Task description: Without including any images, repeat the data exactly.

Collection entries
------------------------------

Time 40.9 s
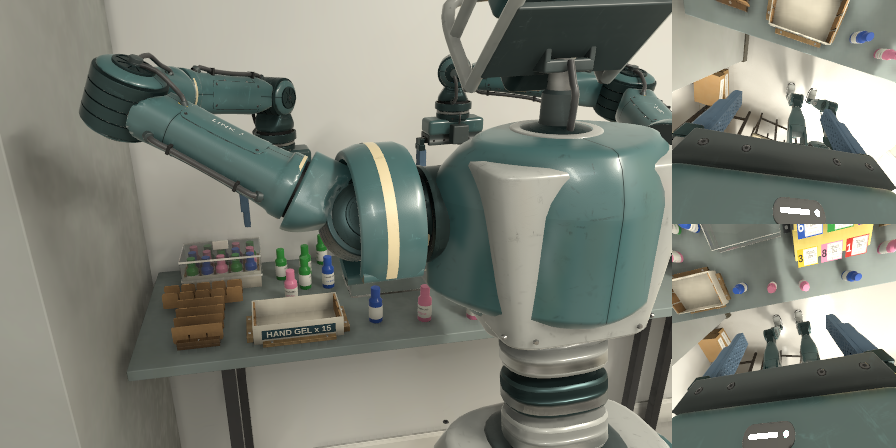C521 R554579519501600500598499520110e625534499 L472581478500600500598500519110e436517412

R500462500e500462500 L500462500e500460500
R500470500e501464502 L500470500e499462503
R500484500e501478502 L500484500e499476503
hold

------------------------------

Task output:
Time 40.9 s
C521 R554579519501600500598499520110e625534499 L472581478500600500598500519110e436517412

R500462500e500462500 L500462500e500460500
R500470500e501464502 L500470500e499462503
R500484500e501478502 L500484500e499476503
hold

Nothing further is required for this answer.